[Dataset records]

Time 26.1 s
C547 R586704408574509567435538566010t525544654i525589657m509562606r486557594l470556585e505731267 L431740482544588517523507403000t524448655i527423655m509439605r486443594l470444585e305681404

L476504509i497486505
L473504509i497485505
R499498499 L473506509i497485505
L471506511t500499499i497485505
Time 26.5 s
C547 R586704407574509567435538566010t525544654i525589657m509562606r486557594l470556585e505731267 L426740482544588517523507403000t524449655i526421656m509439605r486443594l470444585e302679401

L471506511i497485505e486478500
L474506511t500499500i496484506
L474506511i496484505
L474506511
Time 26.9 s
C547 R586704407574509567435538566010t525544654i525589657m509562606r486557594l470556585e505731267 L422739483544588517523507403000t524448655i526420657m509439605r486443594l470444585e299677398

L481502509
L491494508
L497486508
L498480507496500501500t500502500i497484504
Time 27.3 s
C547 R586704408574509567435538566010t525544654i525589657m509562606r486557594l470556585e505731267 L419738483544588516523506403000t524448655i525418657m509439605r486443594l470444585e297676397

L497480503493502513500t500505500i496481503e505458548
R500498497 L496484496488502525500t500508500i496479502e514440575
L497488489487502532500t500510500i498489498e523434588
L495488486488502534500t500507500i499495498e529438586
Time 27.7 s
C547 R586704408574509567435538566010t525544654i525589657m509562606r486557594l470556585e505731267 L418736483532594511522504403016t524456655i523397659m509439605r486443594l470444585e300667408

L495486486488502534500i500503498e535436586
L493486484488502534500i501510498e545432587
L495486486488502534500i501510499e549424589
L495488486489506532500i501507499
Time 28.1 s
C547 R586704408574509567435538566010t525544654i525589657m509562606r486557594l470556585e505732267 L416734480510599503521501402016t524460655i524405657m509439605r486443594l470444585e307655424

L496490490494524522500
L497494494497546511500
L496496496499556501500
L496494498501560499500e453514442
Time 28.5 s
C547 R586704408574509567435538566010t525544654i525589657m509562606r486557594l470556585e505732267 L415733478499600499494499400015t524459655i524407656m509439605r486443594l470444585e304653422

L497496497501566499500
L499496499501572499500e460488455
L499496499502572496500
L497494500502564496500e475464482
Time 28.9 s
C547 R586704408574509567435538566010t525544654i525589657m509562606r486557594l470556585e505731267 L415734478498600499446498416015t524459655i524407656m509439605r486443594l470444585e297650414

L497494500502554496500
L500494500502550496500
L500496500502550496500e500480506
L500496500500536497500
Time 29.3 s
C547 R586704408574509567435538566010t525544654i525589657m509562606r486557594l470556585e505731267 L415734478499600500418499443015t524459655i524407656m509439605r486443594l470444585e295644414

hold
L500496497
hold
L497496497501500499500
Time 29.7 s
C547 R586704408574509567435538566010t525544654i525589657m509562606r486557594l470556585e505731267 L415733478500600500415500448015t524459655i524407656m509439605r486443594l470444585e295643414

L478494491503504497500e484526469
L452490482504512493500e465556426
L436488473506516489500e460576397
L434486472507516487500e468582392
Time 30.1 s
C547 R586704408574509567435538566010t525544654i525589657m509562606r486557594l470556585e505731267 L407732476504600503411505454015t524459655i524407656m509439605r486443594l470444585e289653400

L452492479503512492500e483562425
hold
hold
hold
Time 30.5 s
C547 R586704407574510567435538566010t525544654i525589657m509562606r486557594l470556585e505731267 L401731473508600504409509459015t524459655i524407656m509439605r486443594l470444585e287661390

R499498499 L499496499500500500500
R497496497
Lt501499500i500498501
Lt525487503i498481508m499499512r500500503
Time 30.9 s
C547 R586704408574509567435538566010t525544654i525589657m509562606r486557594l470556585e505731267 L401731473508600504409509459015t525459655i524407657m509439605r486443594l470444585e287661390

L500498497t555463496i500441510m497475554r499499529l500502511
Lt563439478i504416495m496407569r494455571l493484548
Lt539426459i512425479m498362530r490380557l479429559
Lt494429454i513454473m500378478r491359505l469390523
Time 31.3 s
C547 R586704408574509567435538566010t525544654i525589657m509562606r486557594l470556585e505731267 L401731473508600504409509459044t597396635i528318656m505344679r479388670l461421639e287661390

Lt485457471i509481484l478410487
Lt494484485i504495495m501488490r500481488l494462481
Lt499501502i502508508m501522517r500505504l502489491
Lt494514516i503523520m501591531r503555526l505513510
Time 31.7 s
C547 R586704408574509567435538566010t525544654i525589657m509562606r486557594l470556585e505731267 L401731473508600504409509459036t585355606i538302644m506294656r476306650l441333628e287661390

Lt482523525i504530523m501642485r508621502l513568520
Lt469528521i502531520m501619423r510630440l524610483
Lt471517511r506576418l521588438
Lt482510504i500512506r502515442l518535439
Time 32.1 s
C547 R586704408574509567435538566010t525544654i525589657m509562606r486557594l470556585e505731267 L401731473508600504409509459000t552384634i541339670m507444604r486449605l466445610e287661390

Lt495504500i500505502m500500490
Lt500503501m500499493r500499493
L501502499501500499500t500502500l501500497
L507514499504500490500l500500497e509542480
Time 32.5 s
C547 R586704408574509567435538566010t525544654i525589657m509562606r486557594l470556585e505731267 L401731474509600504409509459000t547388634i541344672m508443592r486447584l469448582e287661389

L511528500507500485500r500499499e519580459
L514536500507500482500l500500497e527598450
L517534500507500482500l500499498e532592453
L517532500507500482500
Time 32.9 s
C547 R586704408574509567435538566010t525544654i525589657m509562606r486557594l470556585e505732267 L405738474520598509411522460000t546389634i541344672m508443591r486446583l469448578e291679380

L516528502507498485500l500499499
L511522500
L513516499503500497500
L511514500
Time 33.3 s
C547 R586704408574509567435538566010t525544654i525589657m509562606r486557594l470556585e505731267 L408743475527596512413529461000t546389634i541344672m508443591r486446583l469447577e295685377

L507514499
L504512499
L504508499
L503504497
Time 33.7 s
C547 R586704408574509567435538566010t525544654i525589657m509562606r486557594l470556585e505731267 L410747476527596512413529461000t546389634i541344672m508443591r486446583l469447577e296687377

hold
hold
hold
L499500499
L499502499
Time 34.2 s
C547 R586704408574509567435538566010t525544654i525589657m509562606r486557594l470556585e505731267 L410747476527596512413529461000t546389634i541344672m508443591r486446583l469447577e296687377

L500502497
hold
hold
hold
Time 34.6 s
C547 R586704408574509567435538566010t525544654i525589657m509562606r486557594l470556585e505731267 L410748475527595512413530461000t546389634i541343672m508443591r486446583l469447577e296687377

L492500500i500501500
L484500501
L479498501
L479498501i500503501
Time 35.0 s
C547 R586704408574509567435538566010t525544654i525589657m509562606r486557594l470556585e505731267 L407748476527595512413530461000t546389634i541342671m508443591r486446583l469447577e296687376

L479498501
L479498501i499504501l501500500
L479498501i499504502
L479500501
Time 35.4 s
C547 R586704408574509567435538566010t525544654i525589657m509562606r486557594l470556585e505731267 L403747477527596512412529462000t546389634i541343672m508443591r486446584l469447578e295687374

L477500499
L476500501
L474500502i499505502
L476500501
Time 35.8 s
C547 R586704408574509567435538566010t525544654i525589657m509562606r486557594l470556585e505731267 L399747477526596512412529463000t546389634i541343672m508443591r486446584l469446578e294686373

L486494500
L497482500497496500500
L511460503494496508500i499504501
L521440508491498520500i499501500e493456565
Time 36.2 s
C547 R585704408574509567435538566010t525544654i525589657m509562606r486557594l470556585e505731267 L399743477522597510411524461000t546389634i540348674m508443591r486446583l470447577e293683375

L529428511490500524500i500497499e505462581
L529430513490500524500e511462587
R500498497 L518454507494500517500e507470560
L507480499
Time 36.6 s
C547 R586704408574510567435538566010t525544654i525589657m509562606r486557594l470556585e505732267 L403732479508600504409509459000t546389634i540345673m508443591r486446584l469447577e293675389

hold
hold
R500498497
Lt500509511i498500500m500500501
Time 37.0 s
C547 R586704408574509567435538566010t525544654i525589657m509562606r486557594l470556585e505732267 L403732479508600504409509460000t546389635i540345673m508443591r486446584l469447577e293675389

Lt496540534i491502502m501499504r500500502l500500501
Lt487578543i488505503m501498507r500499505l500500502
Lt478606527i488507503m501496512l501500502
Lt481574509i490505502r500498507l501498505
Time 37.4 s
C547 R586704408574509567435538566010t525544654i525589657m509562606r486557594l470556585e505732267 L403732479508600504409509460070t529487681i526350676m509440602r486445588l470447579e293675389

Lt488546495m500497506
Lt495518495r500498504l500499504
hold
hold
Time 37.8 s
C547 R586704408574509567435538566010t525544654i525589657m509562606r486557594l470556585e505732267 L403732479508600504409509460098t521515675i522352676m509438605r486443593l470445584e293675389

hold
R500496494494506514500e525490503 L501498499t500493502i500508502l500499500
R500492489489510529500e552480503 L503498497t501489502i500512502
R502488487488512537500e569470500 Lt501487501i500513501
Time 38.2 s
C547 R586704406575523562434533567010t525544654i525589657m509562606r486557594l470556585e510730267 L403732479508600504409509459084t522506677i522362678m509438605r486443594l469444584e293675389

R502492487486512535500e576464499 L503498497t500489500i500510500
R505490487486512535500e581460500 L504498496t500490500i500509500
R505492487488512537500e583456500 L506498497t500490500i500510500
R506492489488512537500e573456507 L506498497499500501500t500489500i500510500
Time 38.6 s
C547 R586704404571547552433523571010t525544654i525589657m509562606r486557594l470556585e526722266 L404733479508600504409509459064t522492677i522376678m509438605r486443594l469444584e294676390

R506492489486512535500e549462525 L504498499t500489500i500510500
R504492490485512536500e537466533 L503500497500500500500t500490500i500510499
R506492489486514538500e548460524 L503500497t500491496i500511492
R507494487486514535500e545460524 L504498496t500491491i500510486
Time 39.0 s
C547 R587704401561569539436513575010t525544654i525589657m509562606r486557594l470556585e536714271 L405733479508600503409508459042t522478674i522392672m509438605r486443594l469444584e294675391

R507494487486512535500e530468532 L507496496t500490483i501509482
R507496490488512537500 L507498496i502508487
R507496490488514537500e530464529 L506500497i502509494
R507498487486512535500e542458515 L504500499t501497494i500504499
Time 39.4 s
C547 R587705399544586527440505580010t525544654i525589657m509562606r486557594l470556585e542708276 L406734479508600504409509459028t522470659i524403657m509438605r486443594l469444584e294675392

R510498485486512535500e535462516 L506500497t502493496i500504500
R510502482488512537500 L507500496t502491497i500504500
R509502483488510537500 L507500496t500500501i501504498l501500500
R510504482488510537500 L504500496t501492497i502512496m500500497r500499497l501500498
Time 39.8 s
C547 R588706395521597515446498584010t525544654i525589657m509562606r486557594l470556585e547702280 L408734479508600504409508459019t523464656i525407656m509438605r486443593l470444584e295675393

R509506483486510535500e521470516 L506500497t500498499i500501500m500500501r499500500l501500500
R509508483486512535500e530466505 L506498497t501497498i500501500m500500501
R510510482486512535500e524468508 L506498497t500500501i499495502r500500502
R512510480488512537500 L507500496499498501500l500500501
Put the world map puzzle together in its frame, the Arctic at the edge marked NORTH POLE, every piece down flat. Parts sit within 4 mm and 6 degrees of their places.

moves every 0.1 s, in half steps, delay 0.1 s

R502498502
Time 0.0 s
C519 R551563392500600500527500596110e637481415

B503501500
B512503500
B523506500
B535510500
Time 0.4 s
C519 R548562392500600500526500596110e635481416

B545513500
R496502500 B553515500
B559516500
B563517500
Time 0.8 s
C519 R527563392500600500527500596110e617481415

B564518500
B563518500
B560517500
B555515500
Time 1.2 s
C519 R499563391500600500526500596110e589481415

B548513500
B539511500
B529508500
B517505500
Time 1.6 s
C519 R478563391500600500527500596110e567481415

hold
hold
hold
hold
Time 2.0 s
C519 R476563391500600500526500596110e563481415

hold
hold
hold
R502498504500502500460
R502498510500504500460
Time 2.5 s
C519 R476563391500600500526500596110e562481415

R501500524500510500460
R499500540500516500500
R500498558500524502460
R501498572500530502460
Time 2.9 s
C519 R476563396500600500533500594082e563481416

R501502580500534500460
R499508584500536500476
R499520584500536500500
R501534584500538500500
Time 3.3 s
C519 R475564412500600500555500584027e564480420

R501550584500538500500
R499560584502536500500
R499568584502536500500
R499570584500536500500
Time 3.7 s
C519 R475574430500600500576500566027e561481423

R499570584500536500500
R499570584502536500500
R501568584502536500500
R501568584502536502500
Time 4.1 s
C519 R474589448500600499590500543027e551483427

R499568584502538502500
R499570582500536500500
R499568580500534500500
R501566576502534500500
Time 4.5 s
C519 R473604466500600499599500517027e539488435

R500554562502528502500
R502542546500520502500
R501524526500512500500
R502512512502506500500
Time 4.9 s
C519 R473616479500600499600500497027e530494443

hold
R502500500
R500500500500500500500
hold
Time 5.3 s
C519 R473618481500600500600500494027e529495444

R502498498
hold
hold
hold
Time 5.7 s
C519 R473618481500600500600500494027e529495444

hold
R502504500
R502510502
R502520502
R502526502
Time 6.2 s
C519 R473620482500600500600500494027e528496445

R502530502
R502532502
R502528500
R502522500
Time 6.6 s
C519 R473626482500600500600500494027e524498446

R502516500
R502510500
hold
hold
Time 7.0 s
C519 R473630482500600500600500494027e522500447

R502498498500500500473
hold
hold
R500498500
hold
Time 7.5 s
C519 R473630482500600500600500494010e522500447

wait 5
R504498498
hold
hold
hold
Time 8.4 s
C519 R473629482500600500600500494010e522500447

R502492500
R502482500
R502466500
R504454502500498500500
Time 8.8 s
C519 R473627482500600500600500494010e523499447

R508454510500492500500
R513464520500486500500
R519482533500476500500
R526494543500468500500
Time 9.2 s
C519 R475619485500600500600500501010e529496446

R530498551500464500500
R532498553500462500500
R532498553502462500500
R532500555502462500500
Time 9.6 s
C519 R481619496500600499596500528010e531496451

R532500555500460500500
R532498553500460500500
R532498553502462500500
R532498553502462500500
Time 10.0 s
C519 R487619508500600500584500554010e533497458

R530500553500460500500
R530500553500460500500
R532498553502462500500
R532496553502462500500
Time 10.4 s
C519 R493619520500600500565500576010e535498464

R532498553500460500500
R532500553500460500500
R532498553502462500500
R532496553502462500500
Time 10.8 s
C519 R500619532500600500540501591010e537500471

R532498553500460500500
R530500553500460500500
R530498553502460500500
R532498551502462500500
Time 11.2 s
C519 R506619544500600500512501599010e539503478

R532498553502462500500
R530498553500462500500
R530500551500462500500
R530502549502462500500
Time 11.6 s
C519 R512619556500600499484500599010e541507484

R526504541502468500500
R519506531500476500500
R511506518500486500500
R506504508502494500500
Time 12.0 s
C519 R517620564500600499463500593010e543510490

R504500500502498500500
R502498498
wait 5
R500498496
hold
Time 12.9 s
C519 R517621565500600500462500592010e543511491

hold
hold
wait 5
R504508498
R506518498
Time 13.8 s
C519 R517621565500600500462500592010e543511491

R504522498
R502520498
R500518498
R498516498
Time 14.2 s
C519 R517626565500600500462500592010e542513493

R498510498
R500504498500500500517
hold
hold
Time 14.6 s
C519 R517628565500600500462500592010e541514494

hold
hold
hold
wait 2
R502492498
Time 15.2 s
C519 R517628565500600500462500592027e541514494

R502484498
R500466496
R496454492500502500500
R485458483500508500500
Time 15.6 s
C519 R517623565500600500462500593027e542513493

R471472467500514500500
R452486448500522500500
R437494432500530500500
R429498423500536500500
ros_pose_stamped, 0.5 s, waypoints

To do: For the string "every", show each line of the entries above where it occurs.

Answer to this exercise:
Put the world map puzzle together in its frame, the Arctic at the edge marked NORTH POLE, every piece down flat. Parts sit within 4 mm and 6 degrees of their places.
moves every 0.1 s, in half steps, delay 0.1 s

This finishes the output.